Well, it's not an easy question to answer. It depends uh for a lot of the answers in this uh boot camp. A lot of what you do depends upon the real world setting that you're working in. What project are you working on. So for instance, sometimes you're gonna be more concerned about making sure that if you're saying that something is a one, then you better be right that it's a one or maybe you're more concerned in general of, well, I wanna make sure I capture all of the ones even if that
means I get some false positives in there. So public health often focuses on sensitivity and specificity because they can be really easily translated into what the real world health impacts are. So in the case of a deadly disease, maybe we have successful regimens to treat this disease, maybe we want to go for tests that have high sensitivity.

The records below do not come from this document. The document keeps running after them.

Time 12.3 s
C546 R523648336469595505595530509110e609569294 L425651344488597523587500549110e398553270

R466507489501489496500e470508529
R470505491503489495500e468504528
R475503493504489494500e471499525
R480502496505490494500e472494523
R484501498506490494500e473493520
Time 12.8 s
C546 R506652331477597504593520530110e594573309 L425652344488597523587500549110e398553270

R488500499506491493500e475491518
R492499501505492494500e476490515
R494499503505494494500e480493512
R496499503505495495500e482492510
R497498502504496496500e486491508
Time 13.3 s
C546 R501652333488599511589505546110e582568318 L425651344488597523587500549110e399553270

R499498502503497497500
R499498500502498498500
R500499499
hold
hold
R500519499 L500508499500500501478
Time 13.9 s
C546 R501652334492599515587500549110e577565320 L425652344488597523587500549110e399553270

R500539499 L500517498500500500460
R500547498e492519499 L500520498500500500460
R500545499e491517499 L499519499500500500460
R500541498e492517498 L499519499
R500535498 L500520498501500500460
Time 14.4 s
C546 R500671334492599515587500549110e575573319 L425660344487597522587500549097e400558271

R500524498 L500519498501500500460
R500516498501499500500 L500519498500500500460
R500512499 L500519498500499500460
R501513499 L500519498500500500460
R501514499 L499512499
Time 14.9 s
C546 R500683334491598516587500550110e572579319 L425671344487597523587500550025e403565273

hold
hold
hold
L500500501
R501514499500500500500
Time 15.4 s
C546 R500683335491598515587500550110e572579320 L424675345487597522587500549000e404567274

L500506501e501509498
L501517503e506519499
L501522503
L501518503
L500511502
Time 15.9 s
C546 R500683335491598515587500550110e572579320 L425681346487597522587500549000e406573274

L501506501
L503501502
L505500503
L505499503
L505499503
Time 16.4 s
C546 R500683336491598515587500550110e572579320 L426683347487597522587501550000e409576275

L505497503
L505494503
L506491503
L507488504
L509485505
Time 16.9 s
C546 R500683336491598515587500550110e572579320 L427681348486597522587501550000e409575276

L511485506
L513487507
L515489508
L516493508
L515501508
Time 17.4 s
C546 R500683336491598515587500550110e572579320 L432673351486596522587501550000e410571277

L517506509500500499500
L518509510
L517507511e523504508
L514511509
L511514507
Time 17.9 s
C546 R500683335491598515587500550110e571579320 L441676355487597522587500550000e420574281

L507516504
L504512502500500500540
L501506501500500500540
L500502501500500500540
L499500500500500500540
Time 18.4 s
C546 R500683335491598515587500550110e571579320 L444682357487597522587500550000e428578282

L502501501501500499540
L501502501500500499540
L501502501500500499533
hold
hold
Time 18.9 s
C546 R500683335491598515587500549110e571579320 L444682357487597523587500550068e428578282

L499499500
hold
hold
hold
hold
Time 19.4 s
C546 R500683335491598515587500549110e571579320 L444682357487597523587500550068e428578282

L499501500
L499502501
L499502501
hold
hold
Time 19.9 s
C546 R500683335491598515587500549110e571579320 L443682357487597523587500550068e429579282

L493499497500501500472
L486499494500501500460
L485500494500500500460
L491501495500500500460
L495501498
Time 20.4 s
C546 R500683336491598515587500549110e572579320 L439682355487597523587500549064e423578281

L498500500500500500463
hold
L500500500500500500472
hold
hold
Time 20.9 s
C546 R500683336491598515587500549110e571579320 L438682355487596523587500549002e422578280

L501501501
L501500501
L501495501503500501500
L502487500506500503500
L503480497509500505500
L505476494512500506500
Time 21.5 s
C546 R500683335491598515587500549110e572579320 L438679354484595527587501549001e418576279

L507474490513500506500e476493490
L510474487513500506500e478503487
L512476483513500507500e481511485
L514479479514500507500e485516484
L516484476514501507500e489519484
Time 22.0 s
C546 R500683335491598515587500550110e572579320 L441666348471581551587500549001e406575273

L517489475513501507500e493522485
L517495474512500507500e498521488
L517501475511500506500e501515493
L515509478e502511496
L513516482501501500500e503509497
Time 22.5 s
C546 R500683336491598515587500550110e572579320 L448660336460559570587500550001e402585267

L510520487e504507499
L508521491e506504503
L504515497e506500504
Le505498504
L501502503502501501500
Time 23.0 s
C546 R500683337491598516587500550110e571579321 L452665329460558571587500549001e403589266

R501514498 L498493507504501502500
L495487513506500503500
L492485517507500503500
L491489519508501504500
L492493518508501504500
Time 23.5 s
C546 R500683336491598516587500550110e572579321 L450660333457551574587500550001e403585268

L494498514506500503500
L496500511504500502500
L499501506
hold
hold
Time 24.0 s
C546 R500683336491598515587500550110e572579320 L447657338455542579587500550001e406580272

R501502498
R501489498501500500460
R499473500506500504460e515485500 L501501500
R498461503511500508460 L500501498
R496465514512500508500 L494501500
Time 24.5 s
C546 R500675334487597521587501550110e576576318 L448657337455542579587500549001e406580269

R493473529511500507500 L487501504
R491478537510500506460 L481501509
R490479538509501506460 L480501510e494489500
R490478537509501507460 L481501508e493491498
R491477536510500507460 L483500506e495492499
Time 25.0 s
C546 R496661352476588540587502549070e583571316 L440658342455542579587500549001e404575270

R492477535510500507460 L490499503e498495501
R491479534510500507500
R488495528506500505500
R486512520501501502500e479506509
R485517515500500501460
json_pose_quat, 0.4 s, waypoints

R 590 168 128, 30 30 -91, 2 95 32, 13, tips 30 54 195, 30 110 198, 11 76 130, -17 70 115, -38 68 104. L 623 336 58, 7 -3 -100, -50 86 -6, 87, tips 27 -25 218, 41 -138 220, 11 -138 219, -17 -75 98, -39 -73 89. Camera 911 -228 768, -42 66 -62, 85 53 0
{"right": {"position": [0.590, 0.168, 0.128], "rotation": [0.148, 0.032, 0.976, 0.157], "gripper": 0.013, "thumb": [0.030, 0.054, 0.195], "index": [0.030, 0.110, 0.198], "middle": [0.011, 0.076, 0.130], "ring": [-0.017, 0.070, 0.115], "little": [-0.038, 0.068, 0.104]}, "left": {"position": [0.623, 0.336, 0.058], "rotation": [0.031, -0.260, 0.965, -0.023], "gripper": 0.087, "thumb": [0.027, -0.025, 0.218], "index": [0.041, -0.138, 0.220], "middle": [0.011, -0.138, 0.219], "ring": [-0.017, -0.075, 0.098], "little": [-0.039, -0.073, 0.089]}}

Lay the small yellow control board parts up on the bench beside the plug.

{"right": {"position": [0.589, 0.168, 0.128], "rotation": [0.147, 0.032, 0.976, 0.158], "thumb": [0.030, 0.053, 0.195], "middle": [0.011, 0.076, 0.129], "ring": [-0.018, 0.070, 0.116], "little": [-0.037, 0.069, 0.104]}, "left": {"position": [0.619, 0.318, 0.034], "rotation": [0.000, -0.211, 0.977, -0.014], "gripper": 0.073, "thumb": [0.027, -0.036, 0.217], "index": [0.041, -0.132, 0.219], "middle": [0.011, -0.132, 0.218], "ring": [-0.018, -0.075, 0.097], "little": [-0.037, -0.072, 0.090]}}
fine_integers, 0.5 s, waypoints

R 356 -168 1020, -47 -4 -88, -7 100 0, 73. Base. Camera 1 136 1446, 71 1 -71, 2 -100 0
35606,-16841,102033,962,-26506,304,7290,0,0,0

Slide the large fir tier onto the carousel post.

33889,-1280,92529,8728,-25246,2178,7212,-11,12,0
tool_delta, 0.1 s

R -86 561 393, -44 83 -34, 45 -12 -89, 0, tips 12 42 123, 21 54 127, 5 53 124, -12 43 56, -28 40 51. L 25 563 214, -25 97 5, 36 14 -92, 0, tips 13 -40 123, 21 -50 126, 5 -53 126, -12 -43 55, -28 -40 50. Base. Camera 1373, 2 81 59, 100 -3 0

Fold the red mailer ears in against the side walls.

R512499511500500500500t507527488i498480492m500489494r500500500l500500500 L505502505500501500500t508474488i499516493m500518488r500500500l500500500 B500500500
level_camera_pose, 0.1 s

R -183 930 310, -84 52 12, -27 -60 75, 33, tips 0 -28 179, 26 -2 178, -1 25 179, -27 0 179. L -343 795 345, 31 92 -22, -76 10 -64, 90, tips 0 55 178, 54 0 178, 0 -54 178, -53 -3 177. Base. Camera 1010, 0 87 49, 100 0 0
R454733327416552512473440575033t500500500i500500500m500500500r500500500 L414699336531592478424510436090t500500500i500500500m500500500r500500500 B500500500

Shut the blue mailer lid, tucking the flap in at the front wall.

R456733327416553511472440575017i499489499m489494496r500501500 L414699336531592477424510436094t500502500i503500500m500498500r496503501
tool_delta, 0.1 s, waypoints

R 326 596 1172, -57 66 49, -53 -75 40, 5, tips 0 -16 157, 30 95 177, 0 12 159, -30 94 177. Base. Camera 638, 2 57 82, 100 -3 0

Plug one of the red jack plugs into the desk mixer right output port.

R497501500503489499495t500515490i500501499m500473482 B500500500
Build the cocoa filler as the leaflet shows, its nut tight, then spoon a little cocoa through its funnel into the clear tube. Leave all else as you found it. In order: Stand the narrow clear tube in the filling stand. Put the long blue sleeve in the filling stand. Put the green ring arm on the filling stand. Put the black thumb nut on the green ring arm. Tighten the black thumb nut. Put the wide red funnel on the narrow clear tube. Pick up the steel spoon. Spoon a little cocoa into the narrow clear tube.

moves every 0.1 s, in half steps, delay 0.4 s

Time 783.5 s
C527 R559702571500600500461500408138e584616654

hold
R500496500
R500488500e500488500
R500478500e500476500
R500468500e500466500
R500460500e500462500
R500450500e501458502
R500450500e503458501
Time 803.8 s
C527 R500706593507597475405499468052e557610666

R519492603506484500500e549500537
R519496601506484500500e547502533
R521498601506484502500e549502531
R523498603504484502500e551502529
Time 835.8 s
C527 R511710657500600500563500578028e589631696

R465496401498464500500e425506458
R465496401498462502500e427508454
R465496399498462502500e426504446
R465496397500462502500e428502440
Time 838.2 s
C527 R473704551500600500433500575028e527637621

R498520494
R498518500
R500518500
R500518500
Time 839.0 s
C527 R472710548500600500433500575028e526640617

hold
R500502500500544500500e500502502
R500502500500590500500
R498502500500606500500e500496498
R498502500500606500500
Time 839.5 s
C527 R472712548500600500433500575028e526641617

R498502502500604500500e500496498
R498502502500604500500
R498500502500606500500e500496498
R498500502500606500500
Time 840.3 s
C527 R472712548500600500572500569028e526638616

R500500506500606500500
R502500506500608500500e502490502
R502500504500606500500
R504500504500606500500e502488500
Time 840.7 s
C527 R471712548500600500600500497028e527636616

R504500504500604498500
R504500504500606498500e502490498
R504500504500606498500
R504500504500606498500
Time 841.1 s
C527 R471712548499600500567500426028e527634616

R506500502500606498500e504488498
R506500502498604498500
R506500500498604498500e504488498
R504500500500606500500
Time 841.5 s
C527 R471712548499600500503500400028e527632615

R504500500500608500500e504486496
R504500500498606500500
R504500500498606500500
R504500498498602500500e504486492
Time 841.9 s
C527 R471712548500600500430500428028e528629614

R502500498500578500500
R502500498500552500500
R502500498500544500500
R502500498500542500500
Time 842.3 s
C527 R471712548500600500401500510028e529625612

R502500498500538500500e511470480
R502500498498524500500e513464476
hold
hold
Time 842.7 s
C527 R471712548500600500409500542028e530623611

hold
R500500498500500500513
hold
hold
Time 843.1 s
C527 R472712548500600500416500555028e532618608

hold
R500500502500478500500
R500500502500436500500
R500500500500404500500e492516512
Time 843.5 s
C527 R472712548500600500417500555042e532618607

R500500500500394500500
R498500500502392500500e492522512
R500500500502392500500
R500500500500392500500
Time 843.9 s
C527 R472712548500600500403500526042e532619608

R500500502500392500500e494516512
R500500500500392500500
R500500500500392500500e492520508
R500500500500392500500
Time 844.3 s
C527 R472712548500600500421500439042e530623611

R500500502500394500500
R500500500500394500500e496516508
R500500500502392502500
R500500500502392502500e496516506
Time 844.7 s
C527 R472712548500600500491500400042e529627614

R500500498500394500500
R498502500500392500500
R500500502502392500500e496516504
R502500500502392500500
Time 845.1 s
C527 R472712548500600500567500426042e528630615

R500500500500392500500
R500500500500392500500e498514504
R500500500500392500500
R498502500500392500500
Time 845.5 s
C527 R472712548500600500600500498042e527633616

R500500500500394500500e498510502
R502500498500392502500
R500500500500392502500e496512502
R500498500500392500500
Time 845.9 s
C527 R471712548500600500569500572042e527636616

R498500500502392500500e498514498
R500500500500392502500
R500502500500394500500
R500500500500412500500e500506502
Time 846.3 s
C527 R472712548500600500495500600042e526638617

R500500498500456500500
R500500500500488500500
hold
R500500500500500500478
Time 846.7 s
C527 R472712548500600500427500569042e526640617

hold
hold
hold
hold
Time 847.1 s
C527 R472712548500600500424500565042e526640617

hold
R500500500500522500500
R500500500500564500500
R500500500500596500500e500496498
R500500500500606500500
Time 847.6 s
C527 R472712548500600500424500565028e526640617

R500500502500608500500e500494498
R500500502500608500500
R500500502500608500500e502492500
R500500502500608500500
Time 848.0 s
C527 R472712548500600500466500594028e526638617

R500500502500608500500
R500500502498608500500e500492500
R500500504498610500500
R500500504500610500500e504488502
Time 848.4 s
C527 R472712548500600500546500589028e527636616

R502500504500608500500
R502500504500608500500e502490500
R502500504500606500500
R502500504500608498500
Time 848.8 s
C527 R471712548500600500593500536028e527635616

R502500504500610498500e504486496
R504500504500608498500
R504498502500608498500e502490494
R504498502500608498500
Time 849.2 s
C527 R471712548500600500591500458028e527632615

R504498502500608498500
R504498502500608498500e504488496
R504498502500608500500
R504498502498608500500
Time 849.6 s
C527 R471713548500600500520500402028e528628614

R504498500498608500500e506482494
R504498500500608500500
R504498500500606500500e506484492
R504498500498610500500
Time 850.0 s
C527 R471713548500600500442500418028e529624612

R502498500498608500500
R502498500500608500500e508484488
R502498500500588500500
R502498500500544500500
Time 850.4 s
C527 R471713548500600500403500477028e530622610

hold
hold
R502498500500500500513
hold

So remember, sensitivity is true positive rate. So this measures that basically measures our probability of correctly identifying a one. Uh however, that might come at the cost of some false positives. So, you know, if it's a deadly disease that has nice successful regimens, maybe we're willing to take some higher false positives as long as we're capturing all of the actual cases.
And then a lot of times what will happen is you'll have a nice easy test. Uh that isn't as invasive for the patient to test for this. And then if someone does test positive in this easier test, you go through with maybe a slightly more invasive test to double confirm that. Yes, you have this disease. Uh Another example out of public health is maybe your will, it maybe the specific disease or condition in question doesn't tend to cause severe outcomes.
Uh And the treatment or test for it is highly invasive or expensive. Uh In this setting, maybe you want to make sure to specify uh specificity. Um So that way if somebody doesn't have it, you're less likely to say that they do have it. Ok. So careful consideration of metrics is important in any setting uh that you're working in some, well, maybe not any setting.
There will be some settings where you can probably just go with accuracy and not have to worry about it because it's not a high consequence problem. Uh But a lot of times in the real world, there is a lot of thought put into which metrics you use. Uh And like, what does that mean downstream for the different stakeholders in the problem? Um OK, so we're gonna talk about these more and problem sessions as well as practice problems and you'll probably think about them more as you work in
problems and data science in your real life uh or for various projects. I hope you enjoyed learning about the confusion matrix and all of the uh related uh metrics that go along with it. I enjoyed having you here to watch this video and I hope you have a great rest of your day. Bye.